Precisely when the 1951 convention inserted the refugee into international law, Hannah Arendt—who had fled to the United States to escape Nazi persecution—situated refugees at the center of political philosophy. In her classic work The Origins of Totalitarianism, published for the first time in English in 1951, Arendt carefully examined the condition of “stateless” people who, in losing their nationality status, were denied the very “right to have rights.” Since then, political philosophers have debated at length the moral obligations sovereign states have toward refugees, discussing whether political communities require closure to preserve the distinctiveness of cultures, or whether it is necessary to rethink the distinction between citizens and aliens as well as the relationship between sovereignty and human rights.

While political philosophy and international relations have been at the forefront of the growing field of refugee studies, history has remained at the fringe of scholarly debate and is often accused of ignoring refugee movements. As a result, refugee studies has largely developed as an ahistorical field that lacks a historical understanding of the many questions it confronts. In reality, our epoch is not the first to struggle with how to define the status of the refugee or how to treat and manage refugee flows. Refugees shaped European and global history well before the modern age; it was only that the “methodological nationalism” of nineteenth-and twentieth-century historians and social scientists failed to see it. In fact, the term “refugee” appears in English in the late seventeenth century as a translation from the French fugié, to indicate the Huguenots who had been expelled from France after the revocation of the Edict of Nantes in 1685. Already in the previous century the Reformation had provoked a long-term process of religious migration, forcing Christian, Jewish and Muslim minorities to flee and relocate to escape persecution.

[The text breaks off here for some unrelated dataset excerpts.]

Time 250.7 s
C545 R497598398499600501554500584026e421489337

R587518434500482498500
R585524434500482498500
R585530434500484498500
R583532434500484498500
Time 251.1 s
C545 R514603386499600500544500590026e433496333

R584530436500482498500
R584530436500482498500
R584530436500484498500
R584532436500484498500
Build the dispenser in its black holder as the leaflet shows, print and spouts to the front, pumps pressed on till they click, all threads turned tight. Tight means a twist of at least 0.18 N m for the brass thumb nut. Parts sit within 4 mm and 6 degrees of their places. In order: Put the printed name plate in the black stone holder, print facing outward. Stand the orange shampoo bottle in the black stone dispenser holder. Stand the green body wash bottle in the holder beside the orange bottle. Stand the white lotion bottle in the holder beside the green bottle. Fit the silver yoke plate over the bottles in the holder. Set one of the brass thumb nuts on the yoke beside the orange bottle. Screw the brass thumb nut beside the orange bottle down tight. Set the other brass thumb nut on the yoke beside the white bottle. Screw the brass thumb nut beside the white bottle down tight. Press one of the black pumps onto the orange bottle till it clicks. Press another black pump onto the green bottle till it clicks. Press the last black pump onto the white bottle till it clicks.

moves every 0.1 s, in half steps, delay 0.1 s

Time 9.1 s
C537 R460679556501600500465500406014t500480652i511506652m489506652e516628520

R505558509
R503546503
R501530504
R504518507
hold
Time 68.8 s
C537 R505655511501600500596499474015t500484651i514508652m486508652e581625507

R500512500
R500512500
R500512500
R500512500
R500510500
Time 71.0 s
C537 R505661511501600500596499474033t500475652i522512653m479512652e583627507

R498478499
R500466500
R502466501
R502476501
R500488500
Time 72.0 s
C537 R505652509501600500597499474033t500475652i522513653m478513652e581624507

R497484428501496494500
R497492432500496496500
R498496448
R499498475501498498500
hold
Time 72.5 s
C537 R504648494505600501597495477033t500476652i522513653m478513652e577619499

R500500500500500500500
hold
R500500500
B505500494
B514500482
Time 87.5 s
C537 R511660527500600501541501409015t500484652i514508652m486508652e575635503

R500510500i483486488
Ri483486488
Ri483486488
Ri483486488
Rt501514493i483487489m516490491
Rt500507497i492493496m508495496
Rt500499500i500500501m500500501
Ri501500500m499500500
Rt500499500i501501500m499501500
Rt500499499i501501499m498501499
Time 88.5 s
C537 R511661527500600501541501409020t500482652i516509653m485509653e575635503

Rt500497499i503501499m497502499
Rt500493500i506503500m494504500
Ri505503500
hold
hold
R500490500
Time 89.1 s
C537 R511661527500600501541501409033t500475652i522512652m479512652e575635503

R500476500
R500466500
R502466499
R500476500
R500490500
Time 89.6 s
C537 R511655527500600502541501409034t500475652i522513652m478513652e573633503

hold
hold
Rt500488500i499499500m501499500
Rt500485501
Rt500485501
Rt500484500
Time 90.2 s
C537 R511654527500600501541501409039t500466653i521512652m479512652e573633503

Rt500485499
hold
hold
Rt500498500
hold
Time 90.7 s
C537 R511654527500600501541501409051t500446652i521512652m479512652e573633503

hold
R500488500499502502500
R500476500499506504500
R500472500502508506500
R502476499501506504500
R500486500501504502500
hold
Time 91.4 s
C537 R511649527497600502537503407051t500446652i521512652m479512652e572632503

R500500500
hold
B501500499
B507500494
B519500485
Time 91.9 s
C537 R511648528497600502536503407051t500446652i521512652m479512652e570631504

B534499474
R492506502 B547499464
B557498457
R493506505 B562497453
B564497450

My forthcoming book, The Refugee-Diplomat. Venice, England and the Reformation, opens a new chapter in the historical study of refugees by recovering the agency of refugees in early modern diplomacy and showing that even as they were forced into exile they also contributed to shaping the new emerging system of international relations. During the early modern period, when diplomatic practices were not yet uniform or standardized, religious refugees served many different diplomatic functions and were employed as intelligencers, cultural brokers, translators, propagandists, and, at times, even as representatives and negotiators. As I show with a series of case studies, refugees were not merely intermediaries between states or carriers of information for their patrons. On the contrary, in early modern Europe they functioned as a parallel and alternative diplomatic network outside of formal channels, reproducing the authority of states while also subverting it “through their appropriation of diplomatic practices for their own purposes.”

 

Diego Pirillo is Associate Professor of Italian Studies at UC Berkeley. He specializes in the cultural and intellectual history of early modern Europe and the Atlantic world, with an emphasis on Italy, England and early America.